Of course, Larry didn’t stop there. His is not the type of brain that switches off easily. Flooring and paneling is great for interior designers, homebuilders and the like. But, what about the masses of us who simply buy consumer products on a daily basis?

Eureka moment Number 2. Larry created Bad Beetle. What else would you call the company? What’s the target market? Young people and those who care about the environment.
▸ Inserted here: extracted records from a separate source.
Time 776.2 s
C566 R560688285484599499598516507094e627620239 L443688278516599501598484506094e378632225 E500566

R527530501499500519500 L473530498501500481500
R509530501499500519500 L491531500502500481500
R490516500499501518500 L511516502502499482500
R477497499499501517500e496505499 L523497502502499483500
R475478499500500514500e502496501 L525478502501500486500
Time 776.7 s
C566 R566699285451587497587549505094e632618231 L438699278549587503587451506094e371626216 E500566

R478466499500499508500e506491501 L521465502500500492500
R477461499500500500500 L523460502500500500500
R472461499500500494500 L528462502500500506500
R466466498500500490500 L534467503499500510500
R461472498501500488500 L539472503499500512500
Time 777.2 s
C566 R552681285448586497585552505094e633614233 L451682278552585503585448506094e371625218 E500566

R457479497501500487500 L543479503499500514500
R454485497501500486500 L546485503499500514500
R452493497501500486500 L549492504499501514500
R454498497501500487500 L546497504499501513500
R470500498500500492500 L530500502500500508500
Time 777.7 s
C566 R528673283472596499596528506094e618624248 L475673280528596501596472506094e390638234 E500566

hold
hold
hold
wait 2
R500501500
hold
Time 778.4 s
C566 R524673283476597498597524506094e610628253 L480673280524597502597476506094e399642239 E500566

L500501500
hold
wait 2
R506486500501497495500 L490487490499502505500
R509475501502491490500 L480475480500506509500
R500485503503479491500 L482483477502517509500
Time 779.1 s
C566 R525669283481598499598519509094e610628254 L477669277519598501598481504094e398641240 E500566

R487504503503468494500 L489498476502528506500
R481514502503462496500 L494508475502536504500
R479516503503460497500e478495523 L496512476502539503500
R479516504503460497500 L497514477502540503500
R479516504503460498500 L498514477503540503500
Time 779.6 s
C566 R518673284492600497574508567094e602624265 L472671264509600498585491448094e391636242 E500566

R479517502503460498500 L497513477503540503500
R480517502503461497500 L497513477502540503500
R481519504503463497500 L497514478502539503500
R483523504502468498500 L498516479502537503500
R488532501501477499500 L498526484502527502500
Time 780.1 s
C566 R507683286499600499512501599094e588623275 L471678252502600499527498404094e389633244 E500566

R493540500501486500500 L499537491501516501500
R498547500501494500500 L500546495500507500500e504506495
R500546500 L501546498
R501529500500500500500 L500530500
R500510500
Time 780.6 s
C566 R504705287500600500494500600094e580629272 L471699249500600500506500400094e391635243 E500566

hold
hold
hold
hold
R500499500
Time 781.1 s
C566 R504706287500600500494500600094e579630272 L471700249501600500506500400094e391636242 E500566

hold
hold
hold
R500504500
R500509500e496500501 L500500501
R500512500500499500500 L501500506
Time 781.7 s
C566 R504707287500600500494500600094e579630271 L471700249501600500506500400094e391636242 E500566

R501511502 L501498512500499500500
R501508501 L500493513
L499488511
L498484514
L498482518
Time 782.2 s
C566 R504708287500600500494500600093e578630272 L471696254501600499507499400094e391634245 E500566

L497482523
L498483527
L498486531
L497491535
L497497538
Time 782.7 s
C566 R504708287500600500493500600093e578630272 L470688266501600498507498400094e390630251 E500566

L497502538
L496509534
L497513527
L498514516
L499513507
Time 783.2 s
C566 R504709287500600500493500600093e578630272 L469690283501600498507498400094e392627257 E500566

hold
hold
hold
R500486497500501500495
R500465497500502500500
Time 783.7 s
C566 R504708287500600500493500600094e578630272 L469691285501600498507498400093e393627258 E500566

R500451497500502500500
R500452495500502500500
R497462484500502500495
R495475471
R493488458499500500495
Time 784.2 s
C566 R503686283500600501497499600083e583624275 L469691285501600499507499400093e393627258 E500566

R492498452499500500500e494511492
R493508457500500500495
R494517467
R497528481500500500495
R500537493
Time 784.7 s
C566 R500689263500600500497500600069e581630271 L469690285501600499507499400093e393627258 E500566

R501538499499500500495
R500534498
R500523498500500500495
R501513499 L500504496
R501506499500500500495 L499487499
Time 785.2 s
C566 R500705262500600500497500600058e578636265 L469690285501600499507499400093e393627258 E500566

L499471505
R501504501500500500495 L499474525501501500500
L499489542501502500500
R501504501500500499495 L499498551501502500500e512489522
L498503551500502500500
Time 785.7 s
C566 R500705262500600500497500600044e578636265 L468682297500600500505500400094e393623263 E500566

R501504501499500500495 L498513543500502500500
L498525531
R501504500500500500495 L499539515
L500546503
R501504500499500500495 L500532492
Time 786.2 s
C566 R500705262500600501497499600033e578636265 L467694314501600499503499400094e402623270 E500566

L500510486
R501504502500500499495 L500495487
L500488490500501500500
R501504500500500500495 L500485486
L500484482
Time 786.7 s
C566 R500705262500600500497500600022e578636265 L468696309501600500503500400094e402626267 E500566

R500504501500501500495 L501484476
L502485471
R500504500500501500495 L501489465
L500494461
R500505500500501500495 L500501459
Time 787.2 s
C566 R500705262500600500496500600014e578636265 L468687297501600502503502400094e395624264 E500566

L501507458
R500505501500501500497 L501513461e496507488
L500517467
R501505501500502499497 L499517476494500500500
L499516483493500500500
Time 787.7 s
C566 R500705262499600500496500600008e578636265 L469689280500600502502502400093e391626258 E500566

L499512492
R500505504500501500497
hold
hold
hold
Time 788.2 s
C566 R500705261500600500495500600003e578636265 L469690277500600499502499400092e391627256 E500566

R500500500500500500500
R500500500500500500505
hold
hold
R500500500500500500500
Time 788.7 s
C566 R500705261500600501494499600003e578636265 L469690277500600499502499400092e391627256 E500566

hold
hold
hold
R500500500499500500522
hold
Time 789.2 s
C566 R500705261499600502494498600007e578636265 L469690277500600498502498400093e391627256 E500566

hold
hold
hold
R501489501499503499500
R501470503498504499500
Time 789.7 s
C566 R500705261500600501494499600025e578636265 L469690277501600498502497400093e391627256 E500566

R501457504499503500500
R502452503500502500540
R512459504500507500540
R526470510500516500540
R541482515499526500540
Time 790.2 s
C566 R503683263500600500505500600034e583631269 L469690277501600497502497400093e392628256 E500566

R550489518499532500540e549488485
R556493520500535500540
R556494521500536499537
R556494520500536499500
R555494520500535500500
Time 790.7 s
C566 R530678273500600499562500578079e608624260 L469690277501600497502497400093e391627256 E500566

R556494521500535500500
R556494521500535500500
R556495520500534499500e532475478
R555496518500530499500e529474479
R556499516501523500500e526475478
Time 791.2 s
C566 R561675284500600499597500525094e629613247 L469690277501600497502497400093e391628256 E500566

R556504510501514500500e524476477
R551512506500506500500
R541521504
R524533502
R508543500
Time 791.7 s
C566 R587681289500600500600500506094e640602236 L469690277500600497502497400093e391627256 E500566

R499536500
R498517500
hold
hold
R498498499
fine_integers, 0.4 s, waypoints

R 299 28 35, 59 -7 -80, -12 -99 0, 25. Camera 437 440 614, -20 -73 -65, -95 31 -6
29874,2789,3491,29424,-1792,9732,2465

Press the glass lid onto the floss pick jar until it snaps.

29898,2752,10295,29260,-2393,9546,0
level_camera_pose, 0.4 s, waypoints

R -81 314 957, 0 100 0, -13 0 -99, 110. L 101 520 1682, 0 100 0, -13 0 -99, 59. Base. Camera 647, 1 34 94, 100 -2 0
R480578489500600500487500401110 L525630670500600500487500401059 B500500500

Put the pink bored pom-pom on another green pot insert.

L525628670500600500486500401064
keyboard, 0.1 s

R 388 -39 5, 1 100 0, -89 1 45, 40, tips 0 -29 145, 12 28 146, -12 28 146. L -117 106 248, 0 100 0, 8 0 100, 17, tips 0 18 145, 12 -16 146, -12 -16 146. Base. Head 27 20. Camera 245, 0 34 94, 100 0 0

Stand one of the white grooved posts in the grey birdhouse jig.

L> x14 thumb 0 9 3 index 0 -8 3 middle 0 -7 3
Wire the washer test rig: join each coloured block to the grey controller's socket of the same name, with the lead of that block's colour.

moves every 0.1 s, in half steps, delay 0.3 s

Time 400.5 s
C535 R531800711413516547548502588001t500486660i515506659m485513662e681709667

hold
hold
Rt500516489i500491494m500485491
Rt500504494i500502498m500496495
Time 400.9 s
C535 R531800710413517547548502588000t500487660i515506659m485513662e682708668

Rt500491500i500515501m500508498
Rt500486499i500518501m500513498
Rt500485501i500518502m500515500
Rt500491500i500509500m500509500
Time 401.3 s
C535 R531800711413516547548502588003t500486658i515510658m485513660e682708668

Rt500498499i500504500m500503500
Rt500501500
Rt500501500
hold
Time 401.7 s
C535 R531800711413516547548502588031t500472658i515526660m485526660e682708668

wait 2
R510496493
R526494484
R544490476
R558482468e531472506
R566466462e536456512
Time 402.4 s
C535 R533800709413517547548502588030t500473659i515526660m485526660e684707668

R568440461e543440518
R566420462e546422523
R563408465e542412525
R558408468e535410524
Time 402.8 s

It’s also folks who want the latest, coolest thing that nobody else has—yet.

Bad Beetle makes iPad cases and accessories from the same blue-grey stained pine wood as Greeno’s millwork. “Handmade in Montana by ugly little artisans,” the website proclaims, www.badbeetle.com.

“The one-of-a-kind markings on our iPad accessories are brought to you courtesy of Montana’s Mountain Pine Beetles. When these naughty nemeses invade trees, they create a beautiful, silvery blue stain. For the tree, it’s curtains. But for you, it’s a snazzy, insanely eco-friendly Bad Beetle accessory.”

Now, aren’t you thinking, “Why didn’t I think of that?” Well, you didn’t and Larry did. Every time some wiz-bang, app-using, cloud-thinking, tech wonk logs on and buys a Bad Beetle product, he or she is learning about the devastation of the pine forests, what impact climate change has had and what the average individual can do about it.

Economy meets Ecology.

After all, every cloud has a silver lining.